The Ladakh Scouts, troops for which are drawn from the region and comprise mostly Buddhists, are at home here. But a battalion of the scouts -- commanded by a man from Varanasi -- that was patrolling the China border is now headed for a posting in the plains.

The reason the army and the air force can now delve so deep into their human resources is not hard to trace.

About 24 years ago, in September 1982, a writer for The Telegraph broke the story of the military manoeuvres in the Siachen Glacier region.
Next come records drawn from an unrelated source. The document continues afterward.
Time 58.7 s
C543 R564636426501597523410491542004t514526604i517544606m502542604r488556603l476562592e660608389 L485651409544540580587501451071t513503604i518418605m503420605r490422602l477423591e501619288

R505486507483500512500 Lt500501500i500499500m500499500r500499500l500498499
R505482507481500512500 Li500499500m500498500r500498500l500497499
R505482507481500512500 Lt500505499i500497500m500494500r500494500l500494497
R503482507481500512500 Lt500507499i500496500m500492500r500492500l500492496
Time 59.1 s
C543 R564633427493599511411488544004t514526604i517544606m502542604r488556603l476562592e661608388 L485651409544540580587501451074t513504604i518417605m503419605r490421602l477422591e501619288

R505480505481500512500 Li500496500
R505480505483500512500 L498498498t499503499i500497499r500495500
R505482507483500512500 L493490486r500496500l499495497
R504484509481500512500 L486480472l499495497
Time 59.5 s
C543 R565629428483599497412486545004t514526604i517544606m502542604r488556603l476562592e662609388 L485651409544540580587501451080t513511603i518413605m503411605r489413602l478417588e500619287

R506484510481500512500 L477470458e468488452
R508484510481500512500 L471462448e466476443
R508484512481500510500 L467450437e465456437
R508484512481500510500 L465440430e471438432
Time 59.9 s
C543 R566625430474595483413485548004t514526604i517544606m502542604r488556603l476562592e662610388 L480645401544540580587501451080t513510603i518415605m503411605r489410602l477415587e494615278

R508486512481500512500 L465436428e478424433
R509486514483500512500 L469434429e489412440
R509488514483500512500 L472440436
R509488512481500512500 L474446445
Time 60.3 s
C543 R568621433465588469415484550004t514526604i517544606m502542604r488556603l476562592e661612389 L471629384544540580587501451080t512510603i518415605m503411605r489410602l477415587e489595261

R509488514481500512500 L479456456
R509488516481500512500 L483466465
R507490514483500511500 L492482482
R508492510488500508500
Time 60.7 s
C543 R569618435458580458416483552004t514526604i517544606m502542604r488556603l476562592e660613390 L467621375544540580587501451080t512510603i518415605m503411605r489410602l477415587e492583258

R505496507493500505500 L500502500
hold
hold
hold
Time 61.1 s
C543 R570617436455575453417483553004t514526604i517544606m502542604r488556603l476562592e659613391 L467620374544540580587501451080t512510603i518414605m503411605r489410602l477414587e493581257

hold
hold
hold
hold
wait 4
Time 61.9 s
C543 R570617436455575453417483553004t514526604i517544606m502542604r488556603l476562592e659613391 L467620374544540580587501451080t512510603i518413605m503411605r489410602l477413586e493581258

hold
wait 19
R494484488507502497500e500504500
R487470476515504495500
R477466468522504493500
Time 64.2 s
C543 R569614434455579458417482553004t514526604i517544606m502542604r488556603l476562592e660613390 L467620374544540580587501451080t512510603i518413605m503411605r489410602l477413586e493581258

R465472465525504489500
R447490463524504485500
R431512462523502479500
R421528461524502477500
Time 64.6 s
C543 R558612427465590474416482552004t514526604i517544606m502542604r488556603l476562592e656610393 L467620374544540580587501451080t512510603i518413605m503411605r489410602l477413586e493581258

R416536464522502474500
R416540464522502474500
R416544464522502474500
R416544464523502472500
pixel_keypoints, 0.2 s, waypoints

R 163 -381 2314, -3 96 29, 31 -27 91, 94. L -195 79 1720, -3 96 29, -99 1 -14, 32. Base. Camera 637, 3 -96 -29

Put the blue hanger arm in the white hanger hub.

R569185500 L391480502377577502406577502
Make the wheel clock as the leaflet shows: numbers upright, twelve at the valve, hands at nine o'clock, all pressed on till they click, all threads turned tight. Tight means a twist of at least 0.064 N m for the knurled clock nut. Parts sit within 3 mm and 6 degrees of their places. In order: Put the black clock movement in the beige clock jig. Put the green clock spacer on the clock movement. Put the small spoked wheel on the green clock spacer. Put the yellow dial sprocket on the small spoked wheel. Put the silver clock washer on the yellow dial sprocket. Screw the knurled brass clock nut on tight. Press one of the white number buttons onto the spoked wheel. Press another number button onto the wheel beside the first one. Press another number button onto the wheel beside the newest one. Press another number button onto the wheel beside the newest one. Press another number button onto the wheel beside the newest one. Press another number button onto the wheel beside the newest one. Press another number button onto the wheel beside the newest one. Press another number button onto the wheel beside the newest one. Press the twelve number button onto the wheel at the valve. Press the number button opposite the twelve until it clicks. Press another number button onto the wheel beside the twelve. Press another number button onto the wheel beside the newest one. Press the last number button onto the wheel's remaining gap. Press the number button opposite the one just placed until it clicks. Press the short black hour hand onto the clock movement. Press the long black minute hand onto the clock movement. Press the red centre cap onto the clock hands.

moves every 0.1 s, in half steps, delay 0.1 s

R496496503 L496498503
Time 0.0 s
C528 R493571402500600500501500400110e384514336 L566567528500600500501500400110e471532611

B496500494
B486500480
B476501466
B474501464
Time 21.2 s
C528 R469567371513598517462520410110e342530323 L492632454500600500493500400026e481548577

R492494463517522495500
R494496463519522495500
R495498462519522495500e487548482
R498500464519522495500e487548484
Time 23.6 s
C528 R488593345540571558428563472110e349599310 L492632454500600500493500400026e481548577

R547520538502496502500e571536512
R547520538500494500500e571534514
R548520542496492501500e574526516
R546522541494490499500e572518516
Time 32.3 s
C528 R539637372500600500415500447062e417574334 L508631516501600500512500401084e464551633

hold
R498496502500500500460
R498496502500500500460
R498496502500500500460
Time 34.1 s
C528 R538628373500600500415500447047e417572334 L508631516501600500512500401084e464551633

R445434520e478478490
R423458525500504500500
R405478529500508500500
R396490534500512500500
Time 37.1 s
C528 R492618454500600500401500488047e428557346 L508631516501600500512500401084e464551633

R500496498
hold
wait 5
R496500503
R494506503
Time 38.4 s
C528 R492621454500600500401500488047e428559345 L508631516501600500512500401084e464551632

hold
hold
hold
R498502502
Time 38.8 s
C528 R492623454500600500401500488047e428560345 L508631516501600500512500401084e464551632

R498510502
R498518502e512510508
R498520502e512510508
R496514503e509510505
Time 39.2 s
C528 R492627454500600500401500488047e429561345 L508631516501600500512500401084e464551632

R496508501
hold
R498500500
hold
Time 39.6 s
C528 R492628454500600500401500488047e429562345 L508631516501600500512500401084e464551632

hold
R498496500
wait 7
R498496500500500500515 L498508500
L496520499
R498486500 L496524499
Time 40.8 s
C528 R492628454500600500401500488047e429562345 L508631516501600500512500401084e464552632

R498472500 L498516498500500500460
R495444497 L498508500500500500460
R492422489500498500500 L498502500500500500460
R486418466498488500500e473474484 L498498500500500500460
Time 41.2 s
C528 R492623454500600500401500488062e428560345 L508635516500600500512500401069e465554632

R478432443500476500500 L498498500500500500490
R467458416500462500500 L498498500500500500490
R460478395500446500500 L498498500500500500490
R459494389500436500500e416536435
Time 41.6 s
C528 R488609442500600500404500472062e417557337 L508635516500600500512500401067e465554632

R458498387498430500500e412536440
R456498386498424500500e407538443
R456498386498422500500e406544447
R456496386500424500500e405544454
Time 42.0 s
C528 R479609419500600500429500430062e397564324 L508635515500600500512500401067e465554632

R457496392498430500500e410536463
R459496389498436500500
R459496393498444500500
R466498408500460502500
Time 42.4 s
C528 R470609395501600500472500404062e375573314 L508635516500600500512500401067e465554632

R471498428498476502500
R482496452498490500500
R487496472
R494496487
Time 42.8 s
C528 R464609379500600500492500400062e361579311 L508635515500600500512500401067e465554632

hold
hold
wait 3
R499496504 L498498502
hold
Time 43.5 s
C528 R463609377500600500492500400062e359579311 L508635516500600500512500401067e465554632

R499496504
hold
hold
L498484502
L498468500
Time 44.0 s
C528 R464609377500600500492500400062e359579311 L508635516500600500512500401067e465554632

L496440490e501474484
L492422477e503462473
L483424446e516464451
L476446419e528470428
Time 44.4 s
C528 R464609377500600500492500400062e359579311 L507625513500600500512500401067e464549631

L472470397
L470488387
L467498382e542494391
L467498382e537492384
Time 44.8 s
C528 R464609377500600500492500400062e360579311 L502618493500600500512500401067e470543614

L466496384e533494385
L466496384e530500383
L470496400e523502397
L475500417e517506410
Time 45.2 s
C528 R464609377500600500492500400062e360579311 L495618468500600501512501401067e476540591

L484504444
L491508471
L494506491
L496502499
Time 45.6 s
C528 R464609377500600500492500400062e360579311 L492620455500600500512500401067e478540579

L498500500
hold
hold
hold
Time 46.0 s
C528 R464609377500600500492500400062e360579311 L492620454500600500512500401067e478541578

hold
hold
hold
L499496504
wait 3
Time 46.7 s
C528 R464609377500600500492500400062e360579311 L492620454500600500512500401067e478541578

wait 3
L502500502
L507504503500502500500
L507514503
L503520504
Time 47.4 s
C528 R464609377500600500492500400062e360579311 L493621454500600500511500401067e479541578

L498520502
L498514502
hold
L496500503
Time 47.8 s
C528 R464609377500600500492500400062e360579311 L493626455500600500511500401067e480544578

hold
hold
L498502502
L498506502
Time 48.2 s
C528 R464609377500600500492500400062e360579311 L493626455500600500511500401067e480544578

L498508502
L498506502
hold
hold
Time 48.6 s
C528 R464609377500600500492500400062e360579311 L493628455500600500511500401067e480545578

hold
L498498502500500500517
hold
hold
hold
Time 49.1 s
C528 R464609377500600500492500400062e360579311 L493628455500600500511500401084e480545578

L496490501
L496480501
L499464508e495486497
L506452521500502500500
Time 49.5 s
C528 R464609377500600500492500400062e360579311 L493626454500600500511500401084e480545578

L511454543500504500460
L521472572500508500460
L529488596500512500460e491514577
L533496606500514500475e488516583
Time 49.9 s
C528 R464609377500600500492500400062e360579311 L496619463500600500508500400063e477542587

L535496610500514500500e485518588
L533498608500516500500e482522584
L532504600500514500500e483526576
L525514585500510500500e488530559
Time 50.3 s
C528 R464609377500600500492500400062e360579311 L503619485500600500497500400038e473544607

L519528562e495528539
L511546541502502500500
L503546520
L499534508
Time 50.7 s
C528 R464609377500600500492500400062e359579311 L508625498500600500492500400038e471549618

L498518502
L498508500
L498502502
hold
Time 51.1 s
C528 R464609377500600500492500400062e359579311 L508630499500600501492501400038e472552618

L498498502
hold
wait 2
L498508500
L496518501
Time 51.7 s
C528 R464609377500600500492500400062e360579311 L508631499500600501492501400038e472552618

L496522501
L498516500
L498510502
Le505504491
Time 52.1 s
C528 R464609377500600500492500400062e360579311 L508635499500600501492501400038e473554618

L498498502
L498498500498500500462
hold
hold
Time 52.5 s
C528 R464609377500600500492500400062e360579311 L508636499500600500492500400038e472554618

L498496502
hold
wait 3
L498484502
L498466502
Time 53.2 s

Mountaineer and historian Joydeep Sircar wrote of “Oropolitics” -- the abuse of mountaineering -- about the same time that Indian and Pakistani forces began sending expeditions to explore the eastern Karakoram.

The Indian troops moved in first and in April 1984 with Operation Meghdoot captured the Saltoro heights.

In the 22 years of Operation Meghdoot, the Indian military has honed “oropolitical” skills to such an extent that manoeuvres in Siachen Glacier have become a habit. Indeed, it is difficult to find a soldier in the army today who has put in at least three years of service and does not have a medal to show for his high-altitude posting.

Habits die hard, and for the Indian military Siachen is a habit that will not be easily jettisoned. When the political leaders of India and Pakistan push for a settlement to the dispute later this month, their positions will be conditioned by that knowledge.